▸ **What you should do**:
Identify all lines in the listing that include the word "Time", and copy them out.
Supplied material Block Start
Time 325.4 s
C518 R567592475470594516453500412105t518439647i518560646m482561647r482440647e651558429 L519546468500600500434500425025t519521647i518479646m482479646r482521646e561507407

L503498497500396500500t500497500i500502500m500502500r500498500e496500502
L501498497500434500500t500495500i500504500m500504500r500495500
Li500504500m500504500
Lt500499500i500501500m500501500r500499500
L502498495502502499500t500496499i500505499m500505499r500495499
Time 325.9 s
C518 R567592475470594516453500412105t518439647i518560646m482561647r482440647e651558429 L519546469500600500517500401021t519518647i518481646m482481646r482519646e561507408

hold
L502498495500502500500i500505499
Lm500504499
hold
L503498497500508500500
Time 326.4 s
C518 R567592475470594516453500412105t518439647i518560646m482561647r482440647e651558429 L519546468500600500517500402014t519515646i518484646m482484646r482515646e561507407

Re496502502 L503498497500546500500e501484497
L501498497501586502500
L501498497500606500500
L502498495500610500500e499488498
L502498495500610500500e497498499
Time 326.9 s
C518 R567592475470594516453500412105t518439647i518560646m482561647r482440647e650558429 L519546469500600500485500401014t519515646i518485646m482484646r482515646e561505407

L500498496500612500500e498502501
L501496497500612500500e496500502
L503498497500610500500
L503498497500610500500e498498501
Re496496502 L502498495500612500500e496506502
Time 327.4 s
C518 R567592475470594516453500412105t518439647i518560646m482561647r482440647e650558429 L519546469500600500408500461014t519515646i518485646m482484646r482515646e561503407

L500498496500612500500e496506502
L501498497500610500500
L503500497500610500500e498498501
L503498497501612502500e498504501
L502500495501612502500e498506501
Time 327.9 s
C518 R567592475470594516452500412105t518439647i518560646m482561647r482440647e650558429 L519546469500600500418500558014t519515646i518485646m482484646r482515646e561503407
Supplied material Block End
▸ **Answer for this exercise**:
Time 325.4 s
Time 325.9 s
Time 326.4 s
Time 326.9 s
Time 327.4 s
Time 327.9 s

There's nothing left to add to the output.